JavaScript Hoisting refers to the process whereby the interpreter appears to move the declaration of functions, variables, classes, or imports to the top of their scope, prior to execution of the code.

There are a lot of interesting nuances to this concept in their full description of the topic, and I encourage everyone to read the entire thing. We will keep it simple and dig into some parts as we look at their implications in the following solutions.

What is essential to understand here is that a JavaScript engine will do (at least two) passes over any script. This is a big simplification, but we can think of JS execution as consisting of two steps. First, the code is parsed, which includes checking for syntax errors and converting it to an abstract syntax tree. This step also includes what we describe as hoisting, where certain forms of declarations are “moved”(hoisted) to the top of the execution stack. If the code passes the parsing step, the engine continues to execute the script.


The simplified description above contains two essential bits of knowledge that everyone trying to build more complex JS payloads should understand.

  1. Any code (including the injected payload) must adhere to the syntax rules. Nothing will execute if the syntax is invalid anywhere in the final script.
  2. Where in a script code is placed might have importance, but the text representation of a code snippet is not the same as what is executed by the runtime in the end. Any language might have rules that decide what order expressions are executed.

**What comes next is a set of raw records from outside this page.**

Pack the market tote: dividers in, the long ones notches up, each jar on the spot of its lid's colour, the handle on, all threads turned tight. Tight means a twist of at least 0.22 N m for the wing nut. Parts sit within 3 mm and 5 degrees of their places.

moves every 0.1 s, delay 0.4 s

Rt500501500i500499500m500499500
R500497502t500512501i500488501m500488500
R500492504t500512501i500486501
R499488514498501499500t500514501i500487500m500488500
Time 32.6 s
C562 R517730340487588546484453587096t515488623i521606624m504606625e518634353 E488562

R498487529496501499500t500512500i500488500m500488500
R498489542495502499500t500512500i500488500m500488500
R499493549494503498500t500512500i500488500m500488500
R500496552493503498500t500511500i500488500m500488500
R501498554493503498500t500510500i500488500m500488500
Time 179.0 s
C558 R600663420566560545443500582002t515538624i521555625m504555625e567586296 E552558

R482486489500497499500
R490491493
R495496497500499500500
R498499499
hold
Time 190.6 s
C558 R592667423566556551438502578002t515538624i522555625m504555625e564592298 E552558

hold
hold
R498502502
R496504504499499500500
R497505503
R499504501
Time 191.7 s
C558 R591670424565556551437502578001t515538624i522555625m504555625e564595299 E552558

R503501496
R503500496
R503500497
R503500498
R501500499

The four types of hoisting

Returning to MDN’s description of hoisting, we can read that there are four kinds of hoisting in JavaScript. Again, directly from MDN:

  1. Being able to use a variable’s value in its scope before the line it is declared. (“Value hoisting”)
  2. Being able to reference a variable in its scope before the line it is declared, without throwing a ReferenceError, but the value is always undefined. (“Declaration hoisting”)
  3. The declaration of the variable causes behavior changes in its scope before the line in which it is declared.
  4. The side effects of a declaration are produced before evaluating the rest of the code that contains it.

followed by

The four function declarations above are hoisted with type 1 behavior; var declaration is hoisted with type 2 behavior; letconst, and class declarations (also collectively called lexical declarations) are hoisted with type 3 behavior; import declarations are hoisted with type 1 and type 4 behavior.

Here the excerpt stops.